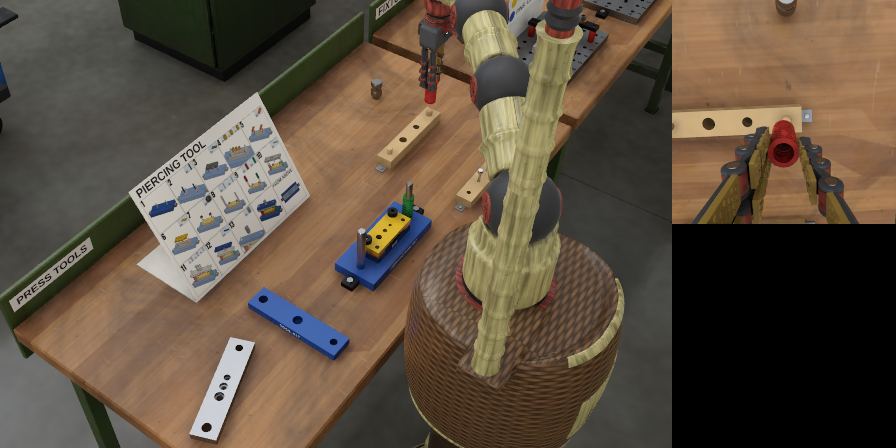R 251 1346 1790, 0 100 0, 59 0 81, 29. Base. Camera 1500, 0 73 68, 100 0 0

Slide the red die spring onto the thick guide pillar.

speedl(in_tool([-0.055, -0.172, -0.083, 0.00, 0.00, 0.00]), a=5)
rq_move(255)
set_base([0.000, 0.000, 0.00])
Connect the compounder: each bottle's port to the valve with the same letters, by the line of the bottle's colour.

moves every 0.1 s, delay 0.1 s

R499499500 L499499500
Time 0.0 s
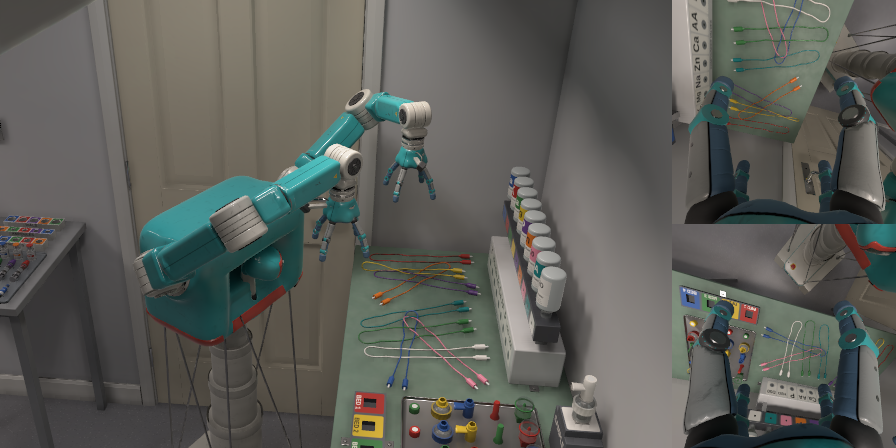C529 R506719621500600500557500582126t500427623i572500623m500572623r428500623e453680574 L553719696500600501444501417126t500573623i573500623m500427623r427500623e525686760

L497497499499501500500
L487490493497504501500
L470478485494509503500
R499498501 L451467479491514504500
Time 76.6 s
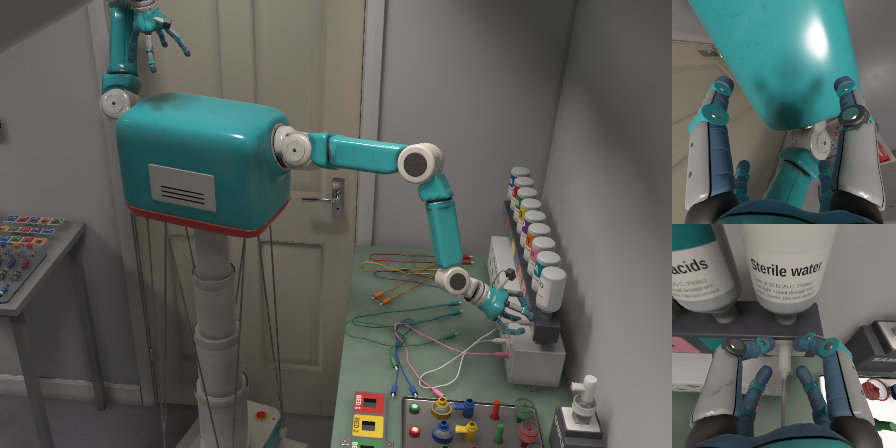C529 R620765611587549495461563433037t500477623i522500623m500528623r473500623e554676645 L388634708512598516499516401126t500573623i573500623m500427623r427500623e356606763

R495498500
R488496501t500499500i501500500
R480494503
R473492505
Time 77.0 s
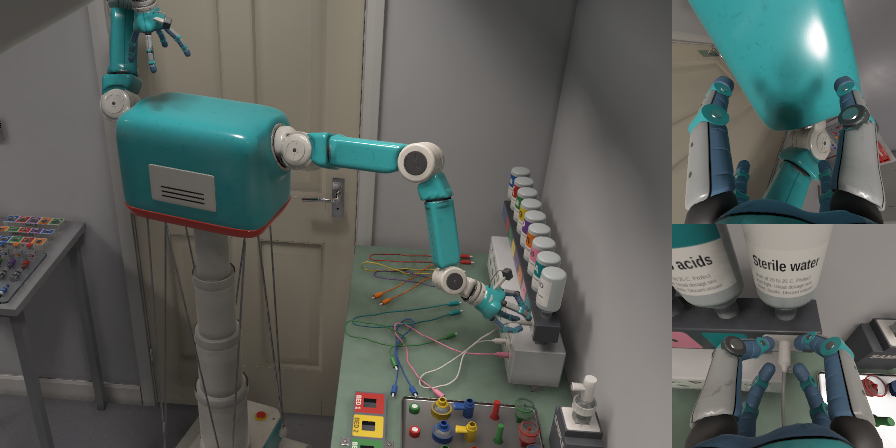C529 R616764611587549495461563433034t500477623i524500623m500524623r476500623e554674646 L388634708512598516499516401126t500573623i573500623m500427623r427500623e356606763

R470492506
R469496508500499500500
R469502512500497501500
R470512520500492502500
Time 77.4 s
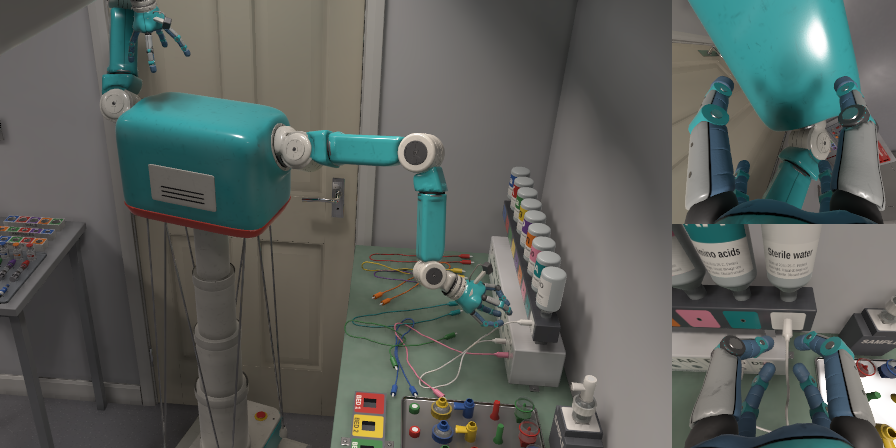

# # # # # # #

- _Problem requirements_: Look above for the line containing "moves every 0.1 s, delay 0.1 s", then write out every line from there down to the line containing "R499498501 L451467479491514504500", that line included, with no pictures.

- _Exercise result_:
moves every 0.1 s, delay 0.1 s

R499499500 L499499500
Time 0.0 s
C529 R506719621500600500557500582126t500427623i572500623m500572623r428500623e453680574 L553719696500600501444501417126t500573623i573500623m500427623r427500623e525686760

L497497499499501500500
L487490493497504501500
L470478485494509503500
R499498501 L451467479491514504500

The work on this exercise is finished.